It’s been a really creepy week for the Apple investor out there. The tech news section is getting so thick it’s hard to keep up with the constant revelations. The Microsoft trial has become a theater of the absurd. Barksdale, Netscape CEO, admitted he played Stalin with Steve Case (AOL’s CEO) who played Roosevelt as they schemed against poor little ol’ Microsoft. Appropriate fun for Halloween, only it wasn’t October when these grown men were playing “Yalta.” Then you had Mark Andreesen’s surreal claim that Netscape would never ever have given away Navigator for free if it hadn’t been for the Microsoft subterfuge of giving away Explorer.
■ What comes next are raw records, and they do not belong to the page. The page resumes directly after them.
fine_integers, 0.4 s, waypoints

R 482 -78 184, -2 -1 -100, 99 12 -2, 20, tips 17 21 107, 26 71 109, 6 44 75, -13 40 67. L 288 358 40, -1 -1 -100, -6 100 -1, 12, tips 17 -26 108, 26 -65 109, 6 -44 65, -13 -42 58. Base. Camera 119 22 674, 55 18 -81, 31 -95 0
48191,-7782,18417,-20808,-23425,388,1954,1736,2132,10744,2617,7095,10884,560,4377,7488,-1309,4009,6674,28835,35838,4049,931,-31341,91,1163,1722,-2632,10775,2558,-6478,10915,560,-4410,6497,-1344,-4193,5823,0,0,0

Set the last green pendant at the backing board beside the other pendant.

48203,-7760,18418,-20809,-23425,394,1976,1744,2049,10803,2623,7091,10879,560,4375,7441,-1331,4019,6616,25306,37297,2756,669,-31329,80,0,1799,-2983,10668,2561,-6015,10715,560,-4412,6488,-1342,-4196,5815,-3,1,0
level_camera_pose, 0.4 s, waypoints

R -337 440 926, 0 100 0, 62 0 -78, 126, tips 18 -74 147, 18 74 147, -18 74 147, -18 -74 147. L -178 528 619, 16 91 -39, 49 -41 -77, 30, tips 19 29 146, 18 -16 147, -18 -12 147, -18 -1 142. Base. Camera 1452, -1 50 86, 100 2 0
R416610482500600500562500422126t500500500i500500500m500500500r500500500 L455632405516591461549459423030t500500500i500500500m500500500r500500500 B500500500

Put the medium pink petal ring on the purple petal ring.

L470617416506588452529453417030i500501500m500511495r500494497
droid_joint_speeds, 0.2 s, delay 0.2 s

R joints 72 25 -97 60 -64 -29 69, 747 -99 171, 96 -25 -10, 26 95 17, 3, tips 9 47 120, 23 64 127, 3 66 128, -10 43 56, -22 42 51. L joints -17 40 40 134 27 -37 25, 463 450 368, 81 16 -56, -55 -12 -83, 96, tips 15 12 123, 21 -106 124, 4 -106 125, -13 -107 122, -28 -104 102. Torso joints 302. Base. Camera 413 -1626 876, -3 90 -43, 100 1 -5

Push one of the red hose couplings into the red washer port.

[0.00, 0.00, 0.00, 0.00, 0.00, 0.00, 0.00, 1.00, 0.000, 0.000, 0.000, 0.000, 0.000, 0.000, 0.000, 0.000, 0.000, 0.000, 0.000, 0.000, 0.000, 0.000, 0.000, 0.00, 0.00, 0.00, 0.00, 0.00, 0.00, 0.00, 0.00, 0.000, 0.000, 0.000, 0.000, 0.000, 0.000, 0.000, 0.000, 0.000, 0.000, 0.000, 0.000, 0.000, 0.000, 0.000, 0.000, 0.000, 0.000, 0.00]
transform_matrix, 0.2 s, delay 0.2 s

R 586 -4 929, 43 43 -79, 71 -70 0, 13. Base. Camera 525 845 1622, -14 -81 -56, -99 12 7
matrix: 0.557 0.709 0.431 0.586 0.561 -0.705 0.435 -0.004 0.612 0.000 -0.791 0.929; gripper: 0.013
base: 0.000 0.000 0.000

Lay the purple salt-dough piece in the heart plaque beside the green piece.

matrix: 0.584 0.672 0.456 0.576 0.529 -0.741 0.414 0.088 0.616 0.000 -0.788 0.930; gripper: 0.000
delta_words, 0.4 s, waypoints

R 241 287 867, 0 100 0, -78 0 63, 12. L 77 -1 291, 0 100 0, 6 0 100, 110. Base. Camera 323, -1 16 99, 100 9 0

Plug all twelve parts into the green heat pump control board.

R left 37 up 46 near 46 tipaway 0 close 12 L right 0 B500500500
Please, do you know of anyone, anywhere who ever paid for Netscape Navigator? Not to be out done for shear gall, the Orwellian Microsoft counsel confessed the meeting Microsoft had claimed to be “invented and imagined” really did happen but it was a set-up, a sting operation! The DOJ counsel thought they were in the wrong courtroom.

Later, in the Day of the Living Dead category, rumors abound that Gateway is going to resurrect the Amiga on G3 PowerPC silicon and that these boxes will also be able run various Mac OS’s. Rumor has it that this has caused quite a fright over at Apple. I’m not sure why, sounds like a failed Dr. Moreau experiment. Interested parties tell me that it raises the ugly specter of unauthorized clones, a dragon, authorized or not, that St. Jobs made quick work of last year.

Perhaps partly as pay back Apple announced on Wednesday an “i:)ware” consumer financing program modeled on Your:)Ware the successful Gateway campaign to trick cash poor consumers into buying a lame cow for a PC. With the Apple version anyone with $29.95 a month can now afford an iMac, instead of a cow, and while you’re at Best Buy financing that iMac why don’t you get a washer-dryer combo too? Think of all the quarters you’ll save.

The Big News this week is that Fortune Magazines put our hero, Steve Jobs, on the cover of the November issue and the big geek forgot to shave for the photo shoot. Mom won’t be pleased. Inside the glossy covers, Fortune devotes a lot of hand wringing to the Big Question Mark that hovers above Apple’s long term future and they have an insightful chat with Steve too. But, they leave the Big Question Mark hanging. This should be a good publicity thing, right?

Maybe. Yet, strangely enough on Tuesday, as the rather positive Fortune articles hit the net, Apple’s stock plunged over two points late in the day on light volume. Could it be Fred Anderson’s frank admission that Apple would be “dead” with out Microsoft’s continued support of MS Office for the Mac that spooked the spookable? Or did the dirt that the Fortune article dredged up about Apple’s gloomy financial past scare the newbie investors out there. Macabre statistics like, “ in 1994, 18% of U.S. households that owned a computer had Macs; by this July the figure had plunged to 6%. That translates to just 2.7 million U.S. homes with Macs.”

Makes me want to cry in my beer to sadly reminisce about the Apple “spiral of death” under Gil Amelio. Fortunately, that past is history and the future is what investors must keep an eye on.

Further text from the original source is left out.